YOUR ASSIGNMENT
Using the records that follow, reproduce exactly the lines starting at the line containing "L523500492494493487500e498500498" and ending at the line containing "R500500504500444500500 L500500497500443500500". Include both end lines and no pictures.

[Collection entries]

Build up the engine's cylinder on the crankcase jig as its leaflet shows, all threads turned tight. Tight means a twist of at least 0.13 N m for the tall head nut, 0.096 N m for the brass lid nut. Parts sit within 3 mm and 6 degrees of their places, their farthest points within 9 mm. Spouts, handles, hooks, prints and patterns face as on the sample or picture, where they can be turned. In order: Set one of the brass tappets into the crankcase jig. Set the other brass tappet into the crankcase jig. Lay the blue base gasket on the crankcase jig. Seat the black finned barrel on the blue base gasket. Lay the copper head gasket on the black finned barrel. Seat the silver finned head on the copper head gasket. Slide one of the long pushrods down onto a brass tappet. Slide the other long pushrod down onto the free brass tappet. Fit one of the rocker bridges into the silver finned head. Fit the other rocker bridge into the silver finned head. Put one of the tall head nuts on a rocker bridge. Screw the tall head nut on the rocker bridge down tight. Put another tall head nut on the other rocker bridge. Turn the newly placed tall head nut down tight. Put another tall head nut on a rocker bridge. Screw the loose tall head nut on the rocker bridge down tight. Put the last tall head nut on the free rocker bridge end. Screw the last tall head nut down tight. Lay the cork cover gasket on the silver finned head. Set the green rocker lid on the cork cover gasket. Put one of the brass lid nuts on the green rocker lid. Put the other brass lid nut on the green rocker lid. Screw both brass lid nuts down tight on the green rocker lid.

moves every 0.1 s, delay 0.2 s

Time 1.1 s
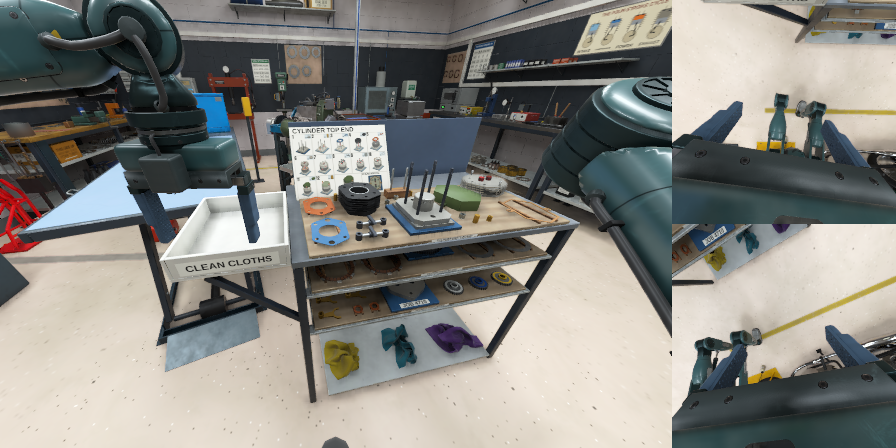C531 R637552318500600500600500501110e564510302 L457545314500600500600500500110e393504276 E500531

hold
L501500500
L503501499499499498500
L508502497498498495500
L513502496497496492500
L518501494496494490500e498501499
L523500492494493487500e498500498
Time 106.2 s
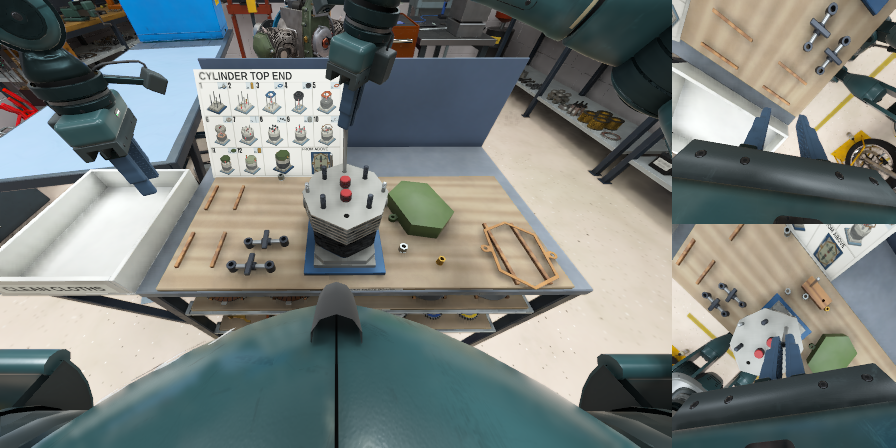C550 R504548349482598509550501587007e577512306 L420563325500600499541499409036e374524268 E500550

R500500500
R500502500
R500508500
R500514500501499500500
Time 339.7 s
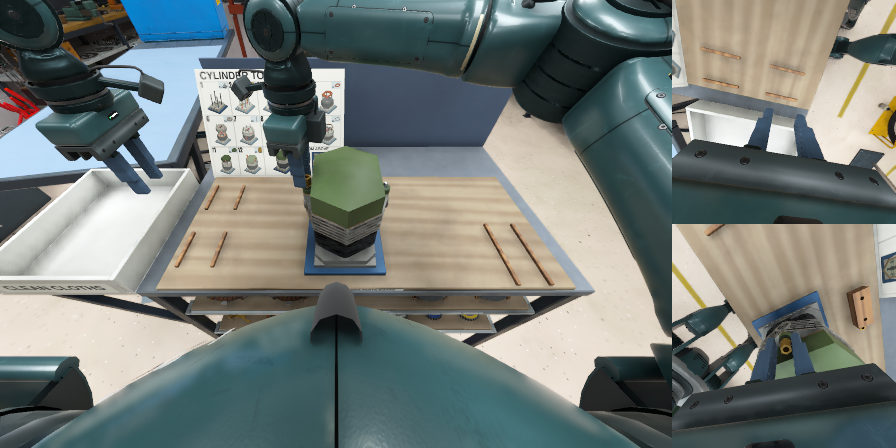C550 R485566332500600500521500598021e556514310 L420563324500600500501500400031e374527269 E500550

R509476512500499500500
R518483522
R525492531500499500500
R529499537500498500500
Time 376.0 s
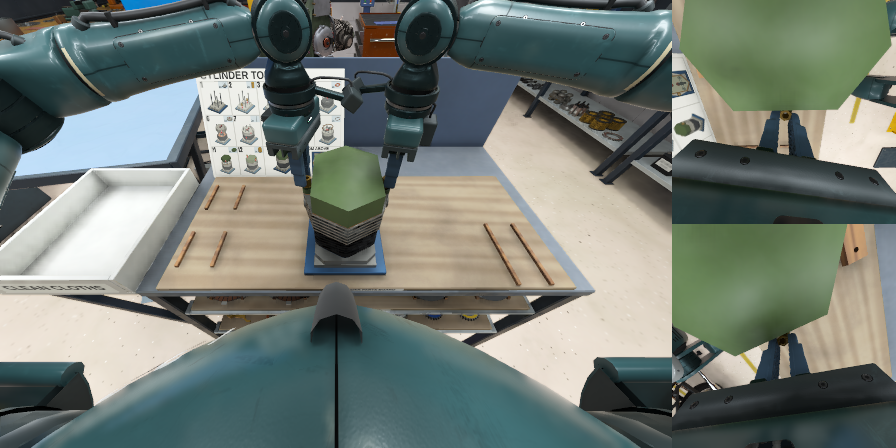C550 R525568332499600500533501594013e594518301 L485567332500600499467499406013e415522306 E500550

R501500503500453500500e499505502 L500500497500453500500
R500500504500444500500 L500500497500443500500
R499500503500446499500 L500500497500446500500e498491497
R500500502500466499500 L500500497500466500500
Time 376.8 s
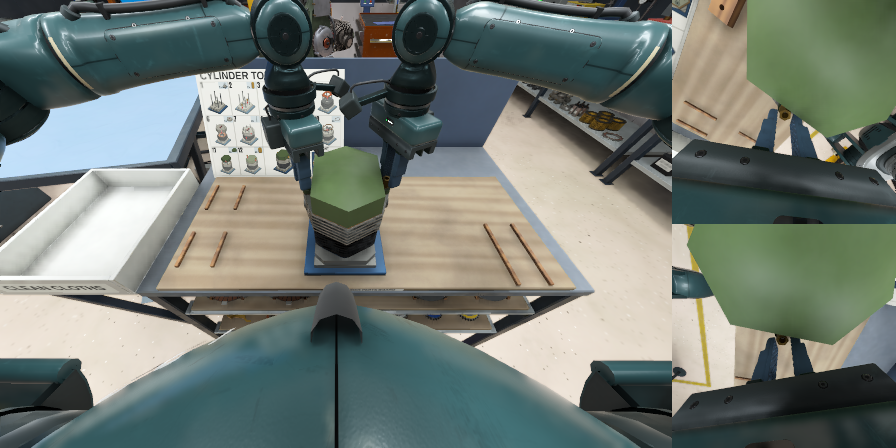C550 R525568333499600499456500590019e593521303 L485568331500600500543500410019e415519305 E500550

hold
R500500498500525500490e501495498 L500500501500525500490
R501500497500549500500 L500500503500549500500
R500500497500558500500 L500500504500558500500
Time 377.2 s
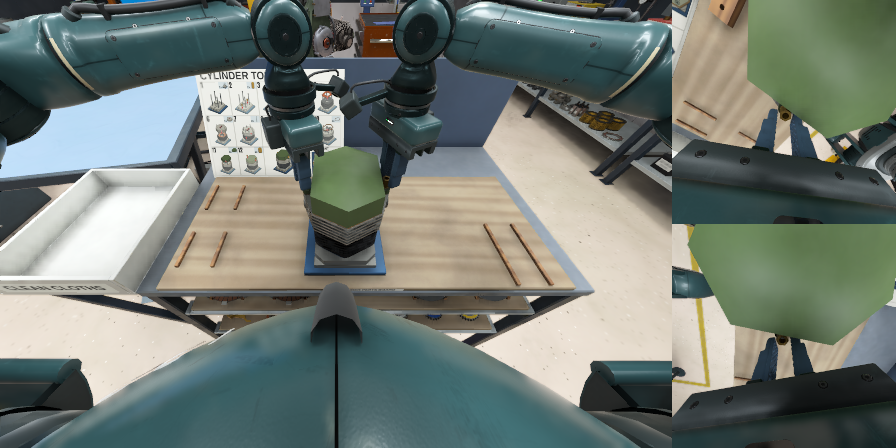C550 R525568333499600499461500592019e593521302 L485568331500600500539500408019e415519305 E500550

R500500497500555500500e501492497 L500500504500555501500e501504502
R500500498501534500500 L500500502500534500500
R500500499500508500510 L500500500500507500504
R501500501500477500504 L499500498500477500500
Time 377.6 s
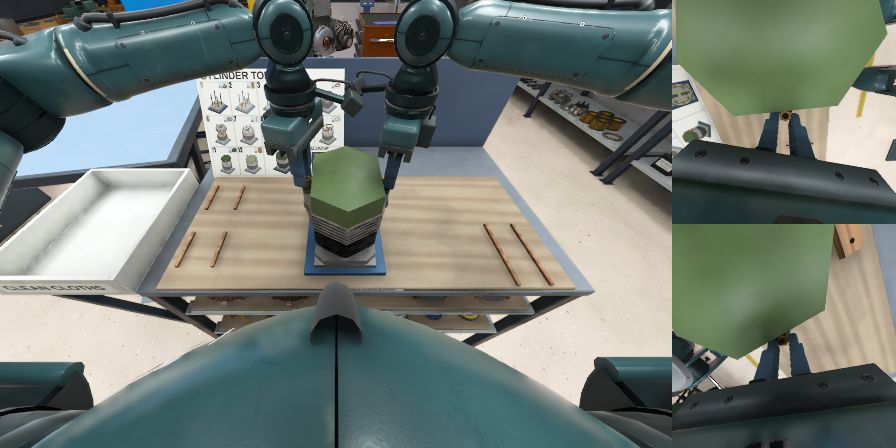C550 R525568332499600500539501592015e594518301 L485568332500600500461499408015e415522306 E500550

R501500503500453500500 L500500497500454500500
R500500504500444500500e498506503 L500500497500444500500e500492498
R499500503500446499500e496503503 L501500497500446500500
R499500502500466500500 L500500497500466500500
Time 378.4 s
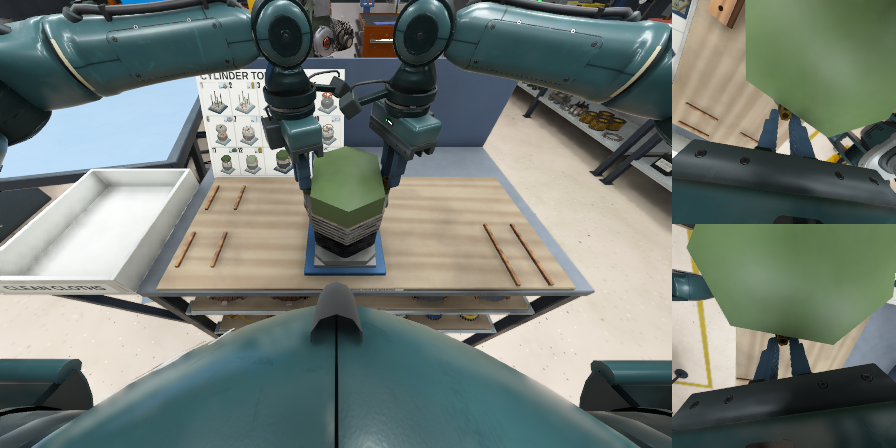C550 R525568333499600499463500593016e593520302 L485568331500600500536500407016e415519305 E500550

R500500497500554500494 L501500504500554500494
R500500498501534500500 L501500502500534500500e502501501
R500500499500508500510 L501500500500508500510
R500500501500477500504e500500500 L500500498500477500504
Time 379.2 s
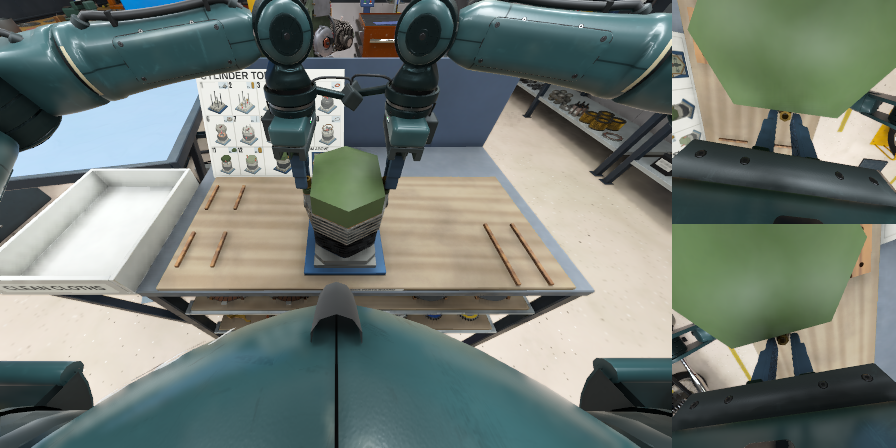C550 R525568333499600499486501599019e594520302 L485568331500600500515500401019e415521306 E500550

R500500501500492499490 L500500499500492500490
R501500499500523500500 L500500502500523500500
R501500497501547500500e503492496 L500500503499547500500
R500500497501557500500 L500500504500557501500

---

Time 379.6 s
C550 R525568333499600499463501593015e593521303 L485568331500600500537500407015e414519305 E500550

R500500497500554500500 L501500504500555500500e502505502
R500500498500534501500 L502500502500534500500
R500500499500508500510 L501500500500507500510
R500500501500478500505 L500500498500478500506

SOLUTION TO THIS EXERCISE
L523500492494493487500e498500498
Time 106.2 s
C550 R504548349482598509550501587007e577512306 L420563325500600499541499409036e374524268 E500550

R500500500
R500502500
R500508500
R500514500501499500500
Time 339.7 s
C550 R485566332500600500521500598021e556514310 L420563324500600500501500400031e374527269 E500550

R509476512500499500500
R518483522
R525492531500499500500
R529499537500498500500
Time 376.0 s
C550 R525568332499600500533501594013e594518301 L485567332500600499467499406013e415522306 E500550

R501500503500453500500e499505502 L500500497500453500500
R500500504500444500500 L500500497500443500500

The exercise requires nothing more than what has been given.